I’ve always found him one of the most profoundly inspiring of sages who appear to know what the ascended state is.
His predicament, I believe, was how do I communicate what is ultimately incommunicable to people who won’t know what I’m talking about?
Here are several passages from him, that probably describe his ascent from Brahmajnana to Sahaja, but I’m not absolutely certain. Meanwhile, enjoy Pseudo-Dionysius!
(I know. I know. I take you to all the best places!)
Pseudo-Dionysius in Cohn Luibheid, trans., Pseudo-Dionysus, His Complete Works. New York and Mahwah: Paulist Press, 1989, 52-3 and 138-9.
And there we shall be, our minds away from passion and from earth, and we shall have a conceptual gift of light from him and, somehow, in a way we cannot know, we shall be united with him and, our understanding carried away, blessedly happy…. Marvellously, our minds will be like those in the heavens above. We shall be “equal to angels and sons of God, being sons of the resurrection.” (1) …
I pray we could come to this darkness, so far above light! If only we lacked sight and knowledge so as to see, so as to know, unseeing and unknowing, that which lies beyond all vision and knowledge. For this would be really to see and to know: to praise the Transcendent One in a transcending way, namely through the denial of all beings. [Neti, neti – leading to Brahmajnana.] …
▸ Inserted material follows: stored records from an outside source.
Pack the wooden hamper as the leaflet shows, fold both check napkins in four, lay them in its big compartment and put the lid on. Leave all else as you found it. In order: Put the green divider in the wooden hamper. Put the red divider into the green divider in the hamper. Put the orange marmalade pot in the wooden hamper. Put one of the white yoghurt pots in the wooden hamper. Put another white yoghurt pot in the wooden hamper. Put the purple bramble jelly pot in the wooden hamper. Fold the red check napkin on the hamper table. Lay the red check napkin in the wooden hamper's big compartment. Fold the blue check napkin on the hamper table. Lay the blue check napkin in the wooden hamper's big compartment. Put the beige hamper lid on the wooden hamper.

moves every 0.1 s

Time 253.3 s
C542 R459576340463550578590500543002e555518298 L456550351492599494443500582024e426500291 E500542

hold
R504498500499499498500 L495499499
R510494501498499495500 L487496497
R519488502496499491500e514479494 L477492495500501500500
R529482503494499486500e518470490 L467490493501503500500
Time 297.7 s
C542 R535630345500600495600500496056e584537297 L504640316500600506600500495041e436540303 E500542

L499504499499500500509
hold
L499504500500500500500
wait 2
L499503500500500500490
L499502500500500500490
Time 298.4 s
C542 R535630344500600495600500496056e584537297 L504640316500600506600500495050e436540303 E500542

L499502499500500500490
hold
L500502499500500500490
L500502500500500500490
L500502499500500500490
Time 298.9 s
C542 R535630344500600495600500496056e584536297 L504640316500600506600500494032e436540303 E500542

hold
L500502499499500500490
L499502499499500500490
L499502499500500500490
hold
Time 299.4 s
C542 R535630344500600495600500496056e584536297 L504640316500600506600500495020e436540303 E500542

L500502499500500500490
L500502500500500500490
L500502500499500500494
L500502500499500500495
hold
Now as we climb from the last things up to the most primary we deny all things so that we may unhiddenly know that unknowing which itself is hidden from all those possessed of knowing amid all beings, so that we may see above being that darkness concealed from all the light among beings. … As we plunge into that darkness which is beyond intellect, we shall find ourselves not simply running short of words but actually speechless and unknowing. …
The fact is that the more we take flight upward, the more our words are confined to the ideas we are capable of forming; so that now as we plunge into that darkness which is beyond intellect, we shall find ourselves not simply running short of words but actually speechless and unknowing. …
The more [the mind] climbs, the more language falters, and when it has passed up and beyond the ascent, it will turn silent completely, since it will finally be at one with him who is indescribable. [Probably Ascension, but not absolutely certain.]
Footnotes
(1) The Resurrection being Ascension.